Ci vuole un attimo prima che riesca a rinvenire il bandolo della matassa che s’è srotolata attorno alle due e trenta di un qualsiasi e insulso giovedì. Cosa ho scritto? Una giornata può essere insulsa? Credo proprio di sì, perché al mattino anziché poter fare scuola mi sono dovuto sorbire l’incontro con la Croce Rossa, utile certo, ma una terribile perdita di tempo quando l’anno scolastico si trova ormai agli sgoccioli e già cominci ad assaporare la voglia di liberarti da orari e impegni funzionali all’insegnamento. Il risultato è un leggero mal di testa perché non sopporto il sole e il pizzicore dei pollini comincia a farsi sentire.
Un momento! Sono ancora con il tizio dell’Eismann. Ci sediamo sotto al gazebo che ho montato proprio ieri, primo maggio. Costatazione amichevole. Dati. Assicurazioni, patenti. Lui che mi racconta degli altri incidenti che gli sono successi sempre entrando in retromarcia in vicoli privati e chiusi come il mio. Una storia di tutti i giorni. Capita, tra un pacco di patatine fritte e una confezione di gelati al cioccolato. Certo è che se mi avesse preso un metro solo più avanti, sarei finito all’ospedale e non so in quali condizioni. Tutto perché non mi ha visto e manovrando all’indietro guardava solo nello specchietto alla sua sinistra. Cose del genere, capitano troppo spesso!
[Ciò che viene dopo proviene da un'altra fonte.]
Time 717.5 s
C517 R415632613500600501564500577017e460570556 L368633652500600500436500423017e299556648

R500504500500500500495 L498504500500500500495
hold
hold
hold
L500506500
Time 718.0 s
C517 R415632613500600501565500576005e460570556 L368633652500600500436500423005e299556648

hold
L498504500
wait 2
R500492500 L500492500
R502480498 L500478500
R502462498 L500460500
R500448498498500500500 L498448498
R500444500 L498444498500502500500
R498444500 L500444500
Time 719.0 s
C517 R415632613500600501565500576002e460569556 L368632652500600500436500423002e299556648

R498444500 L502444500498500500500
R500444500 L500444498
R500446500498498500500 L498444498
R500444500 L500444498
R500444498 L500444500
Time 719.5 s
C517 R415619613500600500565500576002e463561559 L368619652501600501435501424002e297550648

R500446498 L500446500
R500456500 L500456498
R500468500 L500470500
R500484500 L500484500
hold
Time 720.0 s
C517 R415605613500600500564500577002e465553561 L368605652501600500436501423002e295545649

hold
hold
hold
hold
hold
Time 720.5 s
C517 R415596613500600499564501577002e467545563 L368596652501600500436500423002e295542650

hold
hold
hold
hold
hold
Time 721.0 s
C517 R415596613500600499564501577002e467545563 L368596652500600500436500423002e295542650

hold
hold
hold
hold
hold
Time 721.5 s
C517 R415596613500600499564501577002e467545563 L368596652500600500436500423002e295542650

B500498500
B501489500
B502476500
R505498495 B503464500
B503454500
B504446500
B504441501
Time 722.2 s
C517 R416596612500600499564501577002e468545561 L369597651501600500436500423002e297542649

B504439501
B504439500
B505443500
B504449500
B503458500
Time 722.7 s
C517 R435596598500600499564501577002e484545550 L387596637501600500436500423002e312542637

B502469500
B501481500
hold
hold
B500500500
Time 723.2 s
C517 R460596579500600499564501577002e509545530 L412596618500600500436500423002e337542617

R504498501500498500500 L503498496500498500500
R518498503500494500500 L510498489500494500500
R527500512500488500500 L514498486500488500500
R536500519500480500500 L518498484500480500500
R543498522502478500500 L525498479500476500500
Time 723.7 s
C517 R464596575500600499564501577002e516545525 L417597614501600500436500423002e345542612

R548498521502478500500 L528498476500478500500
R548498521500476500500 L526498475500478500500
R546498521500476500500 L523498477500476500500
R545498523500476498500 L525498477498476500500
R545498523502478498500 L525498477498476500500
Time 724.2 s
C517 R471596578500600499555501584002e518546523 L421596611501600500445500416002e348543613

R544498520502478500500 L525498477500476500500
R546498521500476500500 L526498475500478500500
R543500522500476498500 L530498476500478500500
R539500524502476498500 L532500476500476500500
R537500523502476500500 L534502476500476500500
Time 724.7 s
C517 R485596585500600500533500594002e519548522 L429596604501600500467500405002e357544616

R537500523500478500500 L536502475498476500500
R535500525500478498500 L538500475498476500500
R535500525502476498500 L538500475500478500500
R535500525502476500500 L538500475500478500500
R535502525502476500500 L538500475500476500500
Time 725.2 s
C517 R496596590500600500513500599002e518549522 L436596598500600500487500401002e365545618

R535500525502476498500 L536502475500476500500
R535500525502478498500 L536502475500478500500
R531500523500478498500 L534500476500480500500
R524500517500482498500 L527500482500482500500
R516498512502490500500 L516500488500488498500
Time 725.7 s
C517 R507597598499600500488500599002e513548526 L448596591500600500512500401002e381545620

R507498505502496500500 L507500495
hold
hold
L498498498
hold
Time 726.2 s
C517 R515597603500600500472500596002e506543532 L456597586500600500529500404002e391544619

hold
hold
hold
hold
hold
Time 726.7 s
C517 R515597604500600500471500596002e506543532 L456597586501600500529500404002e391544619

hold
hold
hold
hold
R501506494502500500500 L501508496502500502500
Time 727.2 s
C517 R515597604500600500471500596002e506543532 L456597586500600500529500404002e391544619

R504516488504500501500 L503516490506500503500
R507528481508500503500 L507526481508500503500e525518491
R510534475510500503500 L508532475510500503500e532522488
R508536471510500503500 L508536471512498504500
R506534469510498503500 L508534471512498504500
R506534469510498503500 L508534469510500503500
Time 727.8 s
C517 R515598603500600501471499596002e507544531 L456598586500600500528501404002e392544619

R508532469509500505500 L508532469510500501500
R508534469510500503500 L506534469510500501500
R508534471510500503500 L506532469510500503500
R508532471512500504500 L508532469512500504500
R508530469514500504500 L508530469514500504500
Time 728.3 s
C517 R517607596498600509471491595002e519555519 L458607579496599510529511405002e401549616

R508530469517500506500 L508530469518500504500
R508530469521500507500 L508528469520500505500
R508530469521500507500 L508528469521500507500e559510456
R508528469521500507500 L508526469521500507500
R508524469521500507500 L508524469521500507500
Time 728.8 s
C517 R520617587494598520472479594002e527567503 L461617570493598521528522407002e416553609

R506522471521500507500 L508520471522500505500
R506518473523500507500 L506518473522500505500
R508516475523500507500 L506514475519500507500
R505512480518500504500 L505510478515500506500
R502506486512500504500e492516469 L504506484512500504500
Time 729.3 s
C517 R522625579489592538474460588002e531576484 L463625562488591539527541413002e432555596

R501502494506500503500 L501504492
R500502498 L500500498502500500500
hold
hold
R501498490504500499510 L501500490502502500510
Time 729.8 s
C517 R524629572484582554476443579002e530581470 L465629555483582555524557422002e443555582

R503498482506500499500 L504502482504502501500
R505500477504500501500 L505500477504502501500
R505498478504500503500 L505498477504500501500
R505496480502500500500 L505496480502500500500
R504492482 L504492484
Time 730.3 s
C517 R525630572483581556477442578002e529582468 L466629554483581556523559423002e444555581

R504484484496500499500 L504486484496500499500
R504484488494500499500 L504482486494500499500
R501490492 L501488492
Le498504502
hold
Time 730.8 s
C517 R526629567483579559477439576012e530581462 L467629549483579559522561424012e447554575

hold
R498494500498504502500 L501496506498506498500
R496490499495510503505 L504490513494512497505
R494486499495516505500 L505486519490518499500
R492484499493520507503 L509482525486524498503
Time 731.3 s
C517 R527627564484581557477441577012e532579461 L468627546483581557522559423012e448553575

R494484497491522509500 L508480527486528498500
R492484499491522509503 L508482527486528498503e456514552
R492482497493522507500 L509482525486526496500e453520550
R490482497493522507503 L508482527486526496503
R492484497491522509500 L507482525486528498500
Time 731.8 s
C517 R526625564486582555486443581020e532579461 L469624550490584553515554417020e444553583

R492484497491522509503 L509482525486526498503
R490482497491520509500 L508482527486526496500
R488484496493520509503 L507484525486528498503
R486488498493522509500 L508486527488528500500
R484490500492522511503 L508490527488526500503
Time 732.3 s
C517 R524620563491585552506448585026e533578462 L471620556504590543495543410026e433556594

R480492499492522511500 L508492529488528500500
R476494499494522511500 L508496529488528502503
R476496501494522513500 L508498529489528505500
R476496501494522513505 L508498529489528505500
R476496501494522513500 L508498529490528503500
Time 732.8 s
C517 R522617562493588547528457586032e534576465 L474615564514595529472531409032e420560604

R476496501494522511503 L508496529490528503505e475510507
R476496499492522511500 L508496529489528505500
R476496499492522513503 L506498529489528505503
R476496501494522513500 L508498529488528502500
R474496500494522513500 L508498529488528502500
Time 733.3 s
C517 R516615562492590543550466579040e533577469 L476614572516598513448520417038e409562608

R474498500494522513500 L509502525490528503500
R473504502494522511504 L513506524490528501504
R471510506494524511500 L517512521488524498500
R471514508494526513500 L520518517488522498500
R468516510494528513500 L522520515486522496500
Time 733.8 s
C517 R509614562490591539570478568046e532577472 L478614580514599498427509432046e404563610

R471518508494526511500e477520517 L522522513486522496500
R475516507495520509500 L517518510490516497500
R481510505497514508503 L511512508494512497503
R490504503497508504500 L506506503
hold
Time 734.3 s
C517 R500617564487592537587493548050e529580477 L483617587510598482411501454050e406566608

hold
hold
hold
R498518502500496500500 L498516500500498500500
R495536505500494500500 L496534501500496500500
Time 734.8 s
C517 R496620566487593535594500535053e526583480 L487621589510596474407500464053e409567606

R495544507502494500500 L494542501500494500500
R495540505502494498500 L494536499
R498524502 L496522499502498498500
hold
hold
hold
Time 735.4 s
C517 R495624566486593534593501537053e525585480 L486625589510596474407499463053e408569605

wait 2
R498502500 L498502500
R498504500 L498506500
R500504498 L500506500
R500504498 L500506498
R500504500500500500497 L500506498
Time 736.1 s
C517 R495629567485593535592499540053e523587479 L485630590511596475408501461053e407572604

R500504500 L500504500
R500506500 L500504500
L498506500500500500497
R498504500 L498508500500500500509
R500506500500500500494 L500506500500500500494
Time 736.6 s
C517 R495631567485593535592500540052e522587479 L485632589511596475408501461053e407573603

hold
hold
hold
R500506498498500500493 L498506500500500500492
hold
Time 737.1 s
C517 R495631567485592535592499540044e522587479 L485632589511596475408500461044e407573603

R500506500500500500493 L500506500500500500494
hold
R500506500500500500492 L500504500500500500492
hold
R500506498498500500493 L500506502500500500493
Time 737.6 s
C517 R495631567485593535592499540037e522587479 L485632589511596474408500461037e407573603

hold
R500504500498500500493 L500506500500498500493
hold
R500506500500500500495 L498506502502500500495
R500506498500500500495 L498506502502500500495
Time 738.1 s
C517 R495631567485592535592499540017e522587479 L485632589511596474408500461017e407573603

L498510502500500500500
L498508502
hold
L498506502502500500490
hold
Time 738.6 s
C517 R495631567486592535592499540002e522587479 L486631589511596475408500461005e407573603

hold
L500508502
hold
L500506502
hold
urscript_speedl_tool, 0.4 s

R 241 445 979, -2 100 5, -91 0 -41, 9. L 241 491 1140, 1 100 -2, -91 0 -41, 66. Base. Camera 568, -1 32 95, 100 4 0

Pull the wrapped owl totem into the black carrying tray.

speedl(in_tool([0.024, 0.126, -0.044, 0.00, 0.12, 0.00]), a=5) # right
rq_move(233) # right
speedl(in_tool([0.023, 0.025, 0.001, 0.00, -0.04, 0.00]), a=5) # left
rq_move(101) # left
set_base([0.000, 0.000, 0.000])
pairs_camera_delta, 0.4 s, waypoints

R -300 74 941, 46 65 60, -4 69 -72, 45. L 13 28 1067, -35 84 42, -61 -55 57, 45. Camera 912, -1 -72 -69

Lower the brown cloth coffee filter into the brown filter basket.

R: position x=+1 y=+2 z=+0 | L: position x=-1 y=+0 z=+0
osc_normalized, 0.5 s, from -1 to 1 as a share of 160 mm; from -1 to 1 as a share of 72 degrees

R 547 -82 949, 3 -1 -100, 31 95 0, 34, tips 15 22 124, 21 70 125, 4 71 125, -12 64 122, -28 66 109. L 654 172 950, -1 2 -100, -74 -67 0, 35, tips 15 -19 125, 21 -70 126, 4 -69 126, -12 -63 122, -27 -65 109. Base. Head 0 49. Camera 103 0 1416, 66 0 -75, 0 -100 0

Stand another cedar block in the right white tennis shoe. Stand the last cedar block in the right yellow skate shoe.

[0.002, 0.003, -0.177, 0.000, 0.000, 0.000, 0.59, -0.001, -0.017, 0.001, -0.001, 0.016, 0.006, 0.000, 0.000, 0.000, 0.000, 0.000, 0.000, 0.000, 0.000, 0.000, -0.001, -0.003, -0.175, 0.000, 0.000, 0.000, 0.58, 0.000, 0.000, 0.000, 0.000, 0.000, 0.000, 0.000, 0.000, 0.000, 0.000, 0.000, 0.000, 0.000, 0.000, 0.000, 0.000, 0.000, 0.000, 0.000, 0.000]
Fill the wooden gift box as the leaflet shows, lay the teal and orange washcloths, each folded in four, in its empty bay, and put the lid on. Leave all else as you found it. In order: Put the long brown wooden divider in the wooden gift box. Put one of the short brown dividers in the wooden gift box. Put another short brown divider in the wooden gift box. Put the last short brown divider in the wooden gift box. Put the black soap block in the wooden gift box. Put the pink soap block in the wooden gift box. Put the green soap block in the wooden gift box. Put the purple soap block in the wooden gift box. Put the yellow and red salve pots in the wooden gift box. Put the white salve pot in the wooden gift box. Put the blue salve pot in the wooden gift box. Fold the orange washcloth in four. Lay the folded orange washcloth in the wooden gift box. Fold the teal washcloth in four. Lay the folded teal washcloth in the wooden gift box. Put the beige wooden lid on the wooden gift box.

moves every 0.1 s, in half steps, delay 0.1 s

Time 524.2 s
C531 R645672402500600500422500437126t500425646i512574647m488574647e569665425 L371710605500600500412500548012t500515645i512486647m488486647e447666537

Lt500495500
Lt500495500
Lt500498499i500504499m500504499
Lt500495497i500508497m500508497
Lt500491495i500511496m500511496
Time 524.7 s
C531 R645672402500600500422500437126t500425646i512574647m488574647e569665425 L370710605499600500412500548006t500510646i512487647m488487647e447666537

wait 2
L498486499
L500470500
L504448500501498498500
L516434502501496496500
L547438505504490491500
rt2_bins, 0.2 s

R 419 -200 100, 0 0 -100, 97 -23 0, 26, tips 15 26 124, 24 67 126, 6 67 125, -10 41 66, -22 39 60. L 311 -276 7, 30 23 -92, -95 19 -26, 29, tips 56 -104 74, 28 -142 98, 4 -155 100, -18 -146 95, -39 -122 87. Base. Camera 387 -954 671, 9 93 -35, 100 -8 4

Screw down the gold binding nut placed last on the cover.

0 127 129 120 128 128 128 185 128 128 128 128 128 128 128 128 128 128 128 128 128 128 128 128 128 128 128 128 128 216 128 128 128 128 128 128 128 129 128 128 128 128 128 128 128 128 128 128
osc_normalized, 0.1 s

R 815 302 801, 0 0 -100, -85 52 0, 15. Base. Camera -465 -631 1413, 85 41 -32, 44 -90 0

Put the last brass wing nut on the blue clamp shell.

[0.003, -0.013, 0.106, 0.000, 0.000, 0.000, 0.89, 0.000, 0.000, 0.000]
Poi arriva il carrozziere, accerta il danno e non crede al tizio dell’Eismann quando gli racconta che stava entrando adagio. Intanto l’auto non riparte. Queste meraviglie della tecnologia tedesca con chissà quante centraline e computer di bordo, quando s’inchiodano non si riaccendono nemmeno se le attacchi ad un traino di muli.
Da parte mia me ne rimango li a guardarli mentre tentano il possibile per riavviare il motore e ritirare il povero mezzo incidentato nel cortile di casa. Mi sento strano. Leggero. Non posso dire assente, ma invischiato in una dimensione ovattata dove sembra impossibile scadere nell’ira funesta del pelide Achille. A cosa servirebbe poi, dato che il tizio, che scopro chiamarsi Stefano come mio fratello, s’è dimostrato disponibile nell’ammettere la sua colpa e detestarla?
Intanto la mia auto ridotta a mal partito non riparte. Tutto gira, tutto s’accende, navigatore pure, ma il motore non accenna a nulla, solo un sussultare desolato del motorino di avviamento.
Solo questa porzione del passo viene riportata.